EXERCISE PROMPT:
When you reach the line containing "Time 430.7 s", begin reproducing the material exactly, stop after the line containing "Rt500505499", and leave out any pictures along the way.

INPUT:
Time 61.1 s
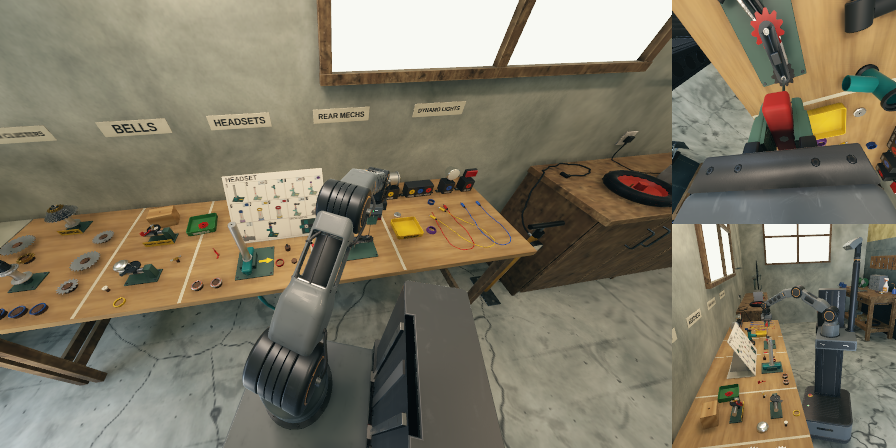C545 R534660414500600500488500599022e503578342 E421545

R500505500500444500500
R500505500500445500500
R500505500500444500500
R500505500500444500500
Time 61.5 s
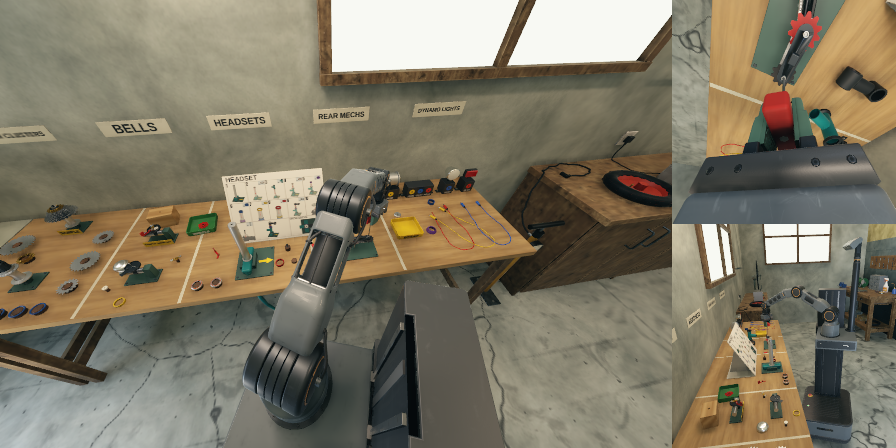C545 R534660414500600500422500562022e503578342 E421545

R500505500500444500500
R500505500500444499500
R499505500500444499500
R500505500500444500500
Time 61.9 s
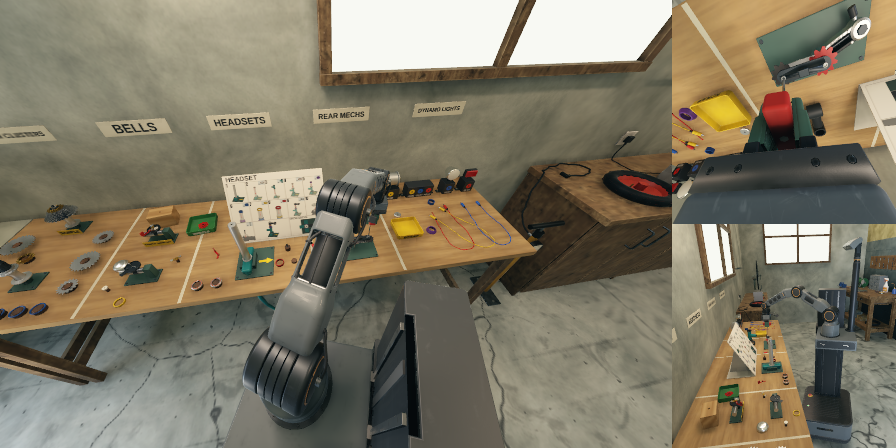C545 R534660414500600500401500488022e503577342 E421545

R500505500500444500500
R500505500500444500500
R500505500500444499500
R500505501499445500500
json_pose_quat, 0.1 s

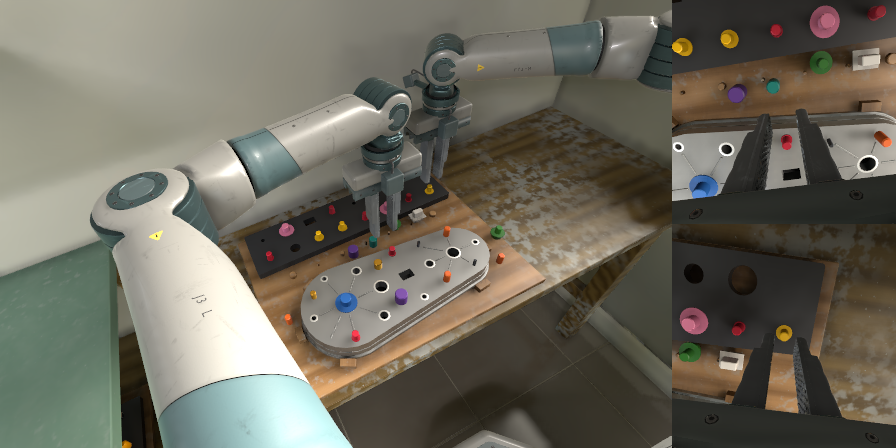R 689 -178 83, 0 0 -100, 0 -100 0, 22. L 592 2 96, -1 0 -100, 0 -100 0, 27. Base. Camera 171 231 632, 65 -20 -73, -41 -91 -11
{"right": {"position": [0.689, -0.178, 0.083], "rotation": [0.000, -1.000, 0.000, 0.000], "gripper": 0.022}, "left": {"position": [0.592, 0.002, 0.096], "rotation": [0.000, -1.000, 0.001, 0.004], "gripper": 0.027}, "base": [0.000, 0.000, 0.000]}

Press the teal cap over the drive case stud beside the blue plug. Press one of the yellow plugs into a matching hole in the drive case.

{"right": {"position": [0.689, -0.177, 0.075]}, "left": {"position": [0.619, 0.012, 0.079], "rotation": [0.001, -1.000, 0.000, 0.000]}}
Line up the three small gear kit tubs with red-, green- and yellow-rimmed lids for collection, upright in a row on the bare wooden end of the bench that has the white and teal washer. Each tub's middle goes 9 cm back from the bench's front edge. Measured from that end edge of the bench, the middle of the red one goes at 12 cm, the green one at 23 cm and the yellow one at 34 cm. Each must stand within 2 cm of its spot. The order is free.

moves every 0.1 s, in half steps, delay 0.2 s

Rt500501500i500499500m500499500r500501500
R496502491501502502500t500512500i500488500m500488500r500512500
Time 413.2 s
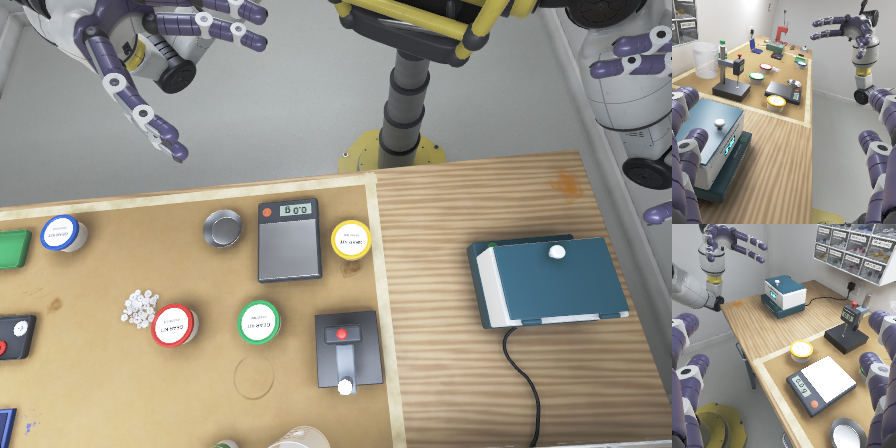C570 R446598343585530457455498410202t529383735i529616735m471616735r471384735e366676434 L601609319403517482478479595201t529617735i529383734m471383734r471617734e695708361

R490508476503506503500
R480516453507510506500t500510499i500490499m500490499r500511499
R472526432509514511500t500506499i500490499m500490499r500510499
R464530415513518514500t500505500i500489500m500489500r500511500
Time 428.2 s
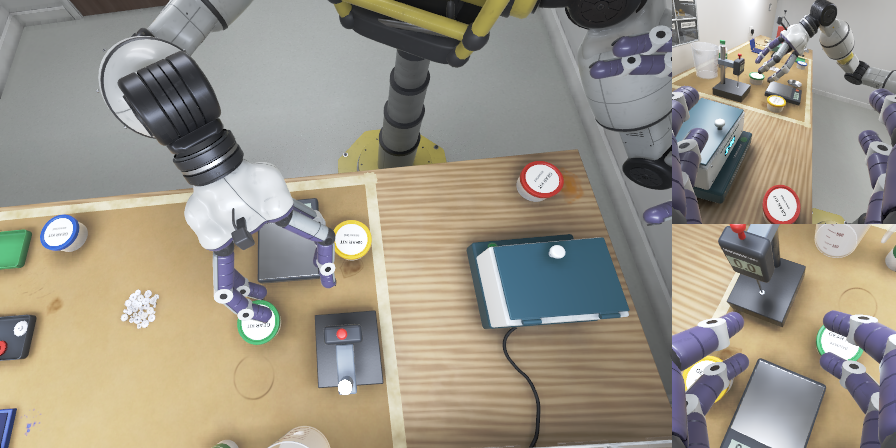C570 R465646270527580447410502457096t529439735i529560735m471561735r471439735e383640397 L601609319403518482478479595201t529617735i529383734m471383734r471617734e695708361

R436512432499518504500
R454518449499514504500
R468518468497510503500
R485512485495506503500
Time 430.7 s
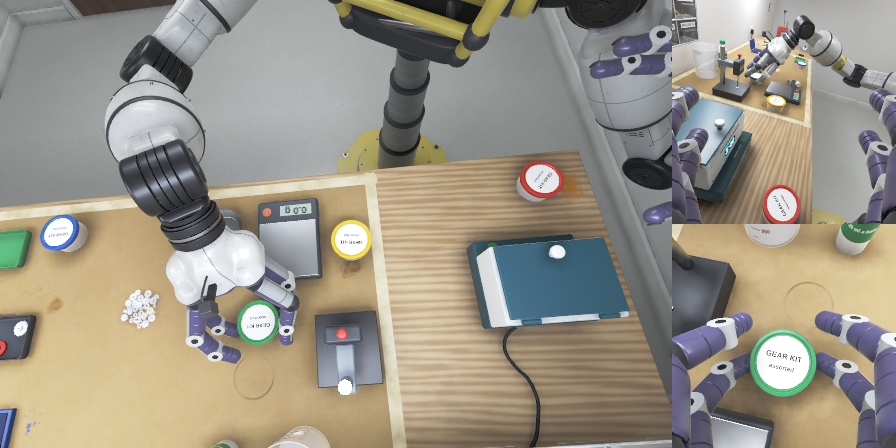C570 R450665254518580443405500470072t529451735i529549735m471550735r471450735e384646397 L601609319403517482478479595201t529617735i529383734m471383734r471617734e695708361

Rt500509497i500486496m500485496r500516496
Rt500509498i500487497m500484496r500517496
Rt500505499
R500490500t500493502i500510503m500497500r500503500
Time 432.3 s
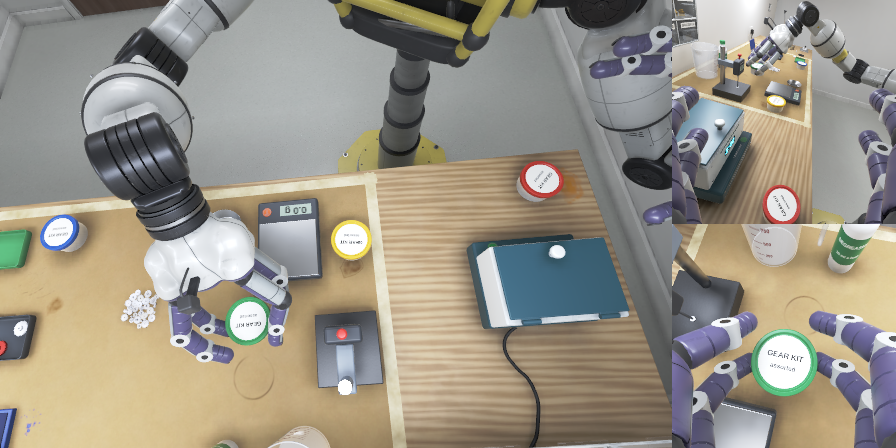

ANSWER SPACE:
Time 430.7 s
C570 R450665254518580443405500470072t529451735i529549735m471550735r471450735e384646397 L601609319403517482478479595201t529617735i529383734m471383734r471617734e695708361

Rt500509497i500486496m500485496r500516496
Rt500509498i500487497m500484496r500517496
Rt500505499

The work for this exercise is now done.